As you read this, I am on a backpack trip near what some consider to be the most remote area in the lower forty-eight. Come election night, I will be miles from civilization without any access to technology that could possibly clue me in on the events of the evening. Instead, I will be celebrating my camping partner’s birthday in the world’s first designated wilderness area. It will be as if the election never happened. When I eventually walk out of the reality known as wilderness, I will re-enter the fairytale known as the The Culture of Make Believe. Then I will observe the aftermath of the ongoing fantasy we call our lives. It’s a privilege to temporarily escape madness but one I cherish at this point.
Currently, there is plenty of hand-wringing as folks work themselves into a lather by consuming massive amounts of propaganda disguised as legitimate information. The fabricated struggle of who will lead this dysfunctional nation will end with a victor as we all continue to lose.

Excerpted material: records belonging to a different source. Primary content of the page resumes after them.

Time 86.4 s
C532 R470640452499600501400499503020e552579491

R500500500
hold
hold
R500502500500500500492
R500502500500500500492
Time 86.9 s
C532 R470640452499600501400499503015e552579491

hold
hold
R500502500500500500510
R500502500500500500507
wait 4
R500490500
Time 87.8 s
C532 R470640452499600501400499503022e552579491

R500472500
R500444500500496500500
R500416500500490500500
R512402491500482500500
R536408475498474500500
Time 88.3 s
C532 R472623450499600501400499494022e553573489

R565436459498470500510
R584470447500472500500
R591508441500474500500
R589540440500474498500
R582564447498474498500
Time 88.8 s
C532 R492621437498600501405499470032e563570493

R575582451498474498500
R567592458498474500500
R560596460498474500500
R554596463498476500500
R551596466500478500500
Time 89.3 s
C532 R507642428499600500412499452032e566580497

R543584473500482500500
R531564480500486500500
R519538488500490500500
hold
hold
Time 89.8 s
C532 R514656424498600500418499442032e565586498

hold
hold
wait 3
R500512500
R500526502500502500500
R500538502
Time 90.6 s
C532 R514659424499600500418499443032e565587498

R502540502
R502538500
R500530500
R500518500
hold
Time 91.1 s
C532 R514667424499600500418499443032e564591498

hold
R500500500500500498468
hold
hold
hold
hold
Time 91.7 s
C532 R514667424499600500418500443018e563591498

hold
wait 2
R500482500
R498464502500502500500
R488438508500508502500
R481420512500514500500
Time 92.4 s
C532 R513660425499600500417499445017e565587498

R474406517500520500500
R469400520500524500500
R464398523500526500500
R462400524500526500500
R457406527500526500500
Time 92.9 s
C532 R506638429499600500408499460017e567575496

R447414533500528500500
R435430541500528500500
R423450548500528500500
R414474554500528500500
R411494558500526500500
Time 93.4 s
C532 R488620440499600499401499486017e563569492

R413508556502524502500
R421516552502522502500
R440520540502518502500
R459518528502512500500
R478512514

No matter who takes the crown, business as usual will continue and we will turn our eyes upon the next shiny spectacle set before us.
A year from now, we will still have troops stationed throughout the world. We will still have drone strikes and will not blink an eye when civilians die. We will still have an enormous military budget. We will still have corporate greed and crime. We will still have black men dying at the hands of white cops. We will still pursue fossil fuels at all costs. We will still have football on Saturday and Sunday and Costco will still be open. More importantly, we will still be repeating the same dysfunctional pattern, hoping for a different result.
In other words, insanity will still remain the status quo.
If we can observe what happens this November 8th instead of simply reacting to it, then we can begin to recognize the pattern within our minds. It’s a repetitive story in which we convince ourselves that we are on the right side of history and others are on the wrong side. It’s an old story that has been repeated throughout civilized human history. Pick a leader and then follow them into madness. The consequence of believing our story is the cycle of dysfunction that we continually encounter. It’s like Groundhog Day.
As we line up again for the polls, a sense of déjà vu may come over us. The narrative of I’m right and you’re wrong is for those who will continue to suffer by giving life to it in their heads. If change is to occur, then moving beyond our story is imperative. Observing the madness instead of being part of the circus can do wonders. After all, the shit in our heads is only providing evidence that what we are trying to control has never, in fact, worked. It’s all a negotiating tactic. Control is an illusion. The story we tell ourselves about ourselves is how we try and control the world around us. It’s what separates us and consequently causes suffering.
Enjoy the show by remembering it’s just a show. Reality is what we’re avoiding by participating in such a production. If you’re paying attention at all and are able to see beyond the shiny distraction of this election you’ll begin to notice many actual struggles that are taking place against such sociopathic leadership. In Standing Rock, North Dakota people (including children and elders) are facing down tanks. Yes, tanks! These tanks and the insatiable lust for power are the repercussions of living a lie and avoiding the present moment. No leader will ever save us. Besides, we may not be worth saving if we continue to deny the truth of the situation we are in.